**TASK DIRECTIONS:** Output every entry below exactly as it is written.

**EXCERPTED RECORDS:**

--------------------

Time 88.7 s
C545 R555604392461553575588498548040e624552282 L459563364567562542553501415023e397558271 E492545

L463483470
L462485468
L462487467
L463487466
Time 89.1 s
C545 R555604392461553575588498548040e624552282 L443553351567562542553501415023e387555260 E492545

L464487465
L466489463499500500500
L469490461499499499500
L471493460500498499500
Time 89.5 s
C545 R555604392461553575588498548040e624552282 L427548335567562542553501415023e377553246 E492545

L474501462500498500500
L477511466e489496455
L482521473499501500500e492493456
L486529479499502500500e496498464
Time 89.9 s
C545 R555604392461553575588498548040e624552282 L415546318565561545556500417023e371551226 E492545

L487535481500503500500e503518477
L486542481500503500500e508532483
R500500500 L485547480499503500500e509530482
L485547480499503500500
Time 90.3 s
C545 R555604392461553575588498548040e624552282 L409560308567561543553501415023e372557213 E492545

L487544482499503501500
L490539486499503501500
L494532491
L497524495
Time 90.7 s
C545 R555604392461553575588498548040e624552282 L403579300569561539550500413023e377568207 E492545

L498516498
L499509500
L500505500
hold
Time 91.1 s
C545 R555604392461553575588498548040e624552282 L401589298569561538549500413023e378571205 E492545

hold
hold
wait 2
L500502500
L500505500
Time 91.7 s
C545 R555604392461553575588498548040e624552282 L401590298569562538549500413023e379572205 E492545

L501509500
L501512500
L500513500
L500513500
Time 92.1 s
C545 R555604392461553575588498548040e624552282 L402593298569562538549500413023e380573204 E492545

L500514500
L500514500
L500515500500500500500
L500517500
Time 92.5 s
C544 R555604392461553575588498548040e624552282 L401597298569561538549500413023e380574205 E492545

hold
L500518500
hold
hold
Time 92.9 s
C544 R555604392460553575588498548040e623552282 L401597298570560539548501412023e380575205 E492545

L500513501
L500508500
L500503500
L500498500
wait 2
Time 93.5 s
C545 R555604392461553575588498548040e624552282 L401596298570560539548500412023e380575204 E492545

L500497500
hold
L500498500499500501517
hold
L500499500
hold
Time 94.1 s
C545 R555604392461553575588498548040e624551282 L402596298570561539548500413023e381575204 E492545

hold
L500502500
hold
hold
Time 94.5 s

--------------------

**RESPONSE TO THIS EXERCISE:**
Time 88.7 s
C545 R555604392461553575588498548040e624552282 L459563364567562542553501415023e397558271 E492545

L463483470
L462485468
L462487467
L463487466
Time 89.1 s
C545 R555604392461553575588498548040e624552282 L443553351567562542553501415023e387555260 E492545

L464487465
L466489463499500500500
L469490461499499499500
L471493460500498499500
Time 89.5 s
C545 R555604392461553575588498548040e624552282 L427548335567562542553501415023e377553246 E492545

L474501462500498500500
L477511466e489496455
L482521473499501500500e492493456
L486529479499502500500e496498464
Time 89.9 s
C545 R555604392461553575588498548040e624552282 L415546318565561545556500417023e371551226 E492545

L487535481500503500500e503518477
L486542481500503500500e508532483
R500500500 L485547480499503500500e509530482
L485547480499503500500
Time 90.3 s
C545 R555604392461553575588498548040e624552282 L409560308567561543553501415023e372557213 E492545

L487544482499503501500
L490539486499503501500
L494532491
L497524495
Time 90.7 s
C545 R555604392461553575588498548040e624552282 L403579300569561539550500413023e377568207 E492545

L498516498
L499509500
L500505500
hold
Time 91.1 s
C545 R555604392461553575588498548040e624552282 L401589298569561538549500413023e378571205 E492545

hold
hold
wait 2
L500502500
L500505500
Time 91.7 s
C545 R555604392461553575588498548040e624552282 L401590298569562538549500413023e379572205 E492545

L501509500
L501512500
L500513500
L500513500
Time 92.1 s
C545 R555604392461553575588498548040e624552282 L402593298569562538549500413023e380573204 E492545

L500514500
L500514500
L500515500500500500500
L500517500
Time 92.5 s
C544 R555604392461553575588498548040e624552282 L401597298569561538549500413023e380574205 E492545

hold
L500518500
hold
hold
Time 92.9 s
C544 R555604392460553575588498548040e623552282 L401597298570560539548501412023e380575205 E492545

L500513501
L500508500
L500503500
L500498500
wait 2
Time 93.5 s
C545 R555604392461553575588498548040e624552282 L401596298570560539548500412023e380575204 E492545

L500497500
hold
L500498500499500501517
hold
L500499500
hold
Time 94.1 s
C545 R555604392461553575588498548040e624551282 L402596298570561539548500413023e381575204 E492545

hold
L500502500
hold
hold
Time 94.5 s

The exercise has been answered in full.